Con la mano en la puerta, Carter se detuvo otra vez. Empezó a decir:
—Quizá fuera más sensato… alguna otra noche. Sabe, yo ja-ja-ja…
—Tiene miedo, Carter.
—Yo jamás he estado en una casa de ésas. La verdad, Wormold, es que no tengo mucha necesidad de mujeres.
—Parece que lleva una vida muy solitaria.
—Puedo pasarme sin ellas —respondió, desafiante—. Para un hombre hay cosas más importantes que correr tras…
—Entonces, ¿para qué quería venir a una casa de éstas?
Una vez más dejó perplejo a Wormold con la verdad escueta:
—Trato de desearlas, pero cuando llega el momento… —osciló al borde de la confesión y al fin se zambulló—: No funciona, Wormold. No puedo hacer lo que ellas quieren.
—Bájese del coche.
Tengo que hacerlo, pensó Wormold, antes de que me confiese algo más. A cada segundo el hombre se tornaba más humano, una criatura igual a uno mismo, a la cual uno podía consolar o compadecer, pero no matar. ¿Quién sabe qué excusas yacen enterradas bajo cada acto violento? Sacó el revólver de Segura.
—¿Qué?
—Bájese.
Con un aire que revelaba una contrariedad adusta más que temor, Carter se apoyó en la puerta de la casa de putas. Tenía miedo a las mujeres, no a la violencia. Al cabo de un segundo habló:
—Está cometiendo un error. Fue Braun quien me dio el whisky. Yo no soy importante.
—No me interesa lo del whisky. Pero usted ha asesinado a Hasselbacher, ¿no?
Nuevamente Wormold se vio sorprendido por la verdad. Había una especie de honestidad en aquel hombre.
—Me lo ordenaron, Wormold. Yo ja-ja-ja-ja… —había maniobrado de modo que pudiera tocar el timbre con el codo y, en ese instante, se echó hacia atrás: en las profundidades de la casa el timbre sonó y sonó llamando al trabajo.
—No es una enemistad personal, Wormold. Se ha vuelto usted demasiado peligroso, eso es todo. Tanto usted como yo somos sólo soldados rasos.
—¿Yo peligroso? Qué estúpidos deben ser ustedes. No tengo agentes, Carter.
—Sí, sí que tiene age-gentes. Aquellas construcciones en las montañas. Tenemos copias de sus dibujos.
—Son las piezas de una aspiradora. —¿Quién se los habrá proporcionado?, se dijo. ¿López? ¿O el correo de Hawthorne, o tal vez algún hombre del Consulado?
La mano de Carter se precipitó hacia el bolsillo y Wormold disparó. Carter soltó un chillido agudo.
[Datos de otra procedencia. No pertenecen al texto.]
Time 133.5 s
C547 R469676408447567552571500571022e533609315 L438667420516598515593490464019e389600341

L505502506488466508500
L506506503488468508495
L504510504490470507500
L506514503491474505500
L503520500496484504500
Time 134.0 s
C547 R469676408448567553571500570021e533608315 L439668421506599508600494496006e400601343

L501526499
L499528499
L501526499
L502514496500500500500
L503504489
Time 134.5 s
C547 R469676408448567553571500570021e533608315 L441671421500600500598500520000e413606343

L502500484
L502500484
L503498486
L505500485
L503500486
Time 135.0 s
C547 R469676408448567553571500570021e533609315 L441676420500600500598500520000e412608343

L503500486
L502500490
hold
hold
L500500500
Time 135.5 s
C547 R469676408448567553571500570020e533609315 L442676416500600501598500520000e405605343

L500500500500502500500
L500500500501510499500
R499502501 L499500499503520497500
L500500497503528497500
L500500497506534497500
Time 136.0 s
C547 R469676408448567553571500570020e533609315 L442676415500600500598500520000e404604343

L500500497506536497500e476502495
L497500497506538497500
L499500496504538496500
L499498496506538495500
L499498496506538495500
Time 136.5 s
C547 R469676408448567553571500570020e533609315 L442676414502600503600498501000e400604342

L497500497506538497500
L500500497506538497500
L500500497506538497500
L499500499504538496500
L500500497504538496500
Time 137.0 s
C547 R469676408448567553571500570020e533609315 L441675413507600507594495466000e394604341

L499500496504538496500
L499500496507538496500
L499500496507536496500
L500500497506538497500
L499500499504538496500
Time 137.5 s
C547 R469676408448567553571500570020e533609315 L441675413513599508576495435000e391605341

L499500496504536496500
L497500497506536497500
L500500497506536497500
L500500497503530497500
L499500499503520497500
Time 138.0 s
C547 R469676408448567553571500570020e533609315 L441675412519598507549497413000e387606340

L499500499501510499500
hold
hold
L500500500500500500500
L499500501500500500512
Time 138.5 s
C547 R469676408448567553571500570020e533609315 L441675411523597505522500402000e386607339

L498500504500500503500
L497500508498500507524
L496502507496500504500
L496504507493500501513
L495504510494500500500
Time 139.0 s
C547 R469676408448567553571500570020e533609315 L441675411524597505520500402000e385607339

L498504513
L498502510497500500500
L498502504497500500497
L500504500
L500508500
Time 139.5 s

Exclamó indignado:
—Casi me mata —y sacó del bolsillo una mano cerrada en torno a una pipa hecha añicos—: Mi pipa. Me ha destrozado la pipa, mi Dunhill —se lamentó.
—Suerte de principiante —dijo Wormold. Se había armado de valor para matar, pero le era imposible disparar una segunda vez. La puerta que estaba a espaldas de Carter comenzó a abrirse. Hubo un vago eco de música de plástico.
—Ahí dentro cuidarán de usted. Puede que ahora necesite a una mujer, Carter.
—Usted… usted es un payaso.
Cuánta razón tenía Carter. Dejó el revólver, a su lado, y se deslizó hacia el asiento del conductor. De pronto se sintió feliz. Podía haber matado a un hombre. Se había demostrado a sí mismo, sin lugar a dudas, que no era uno de los jueces; no tenía vocación por la violencia. Entonces Carter disparó.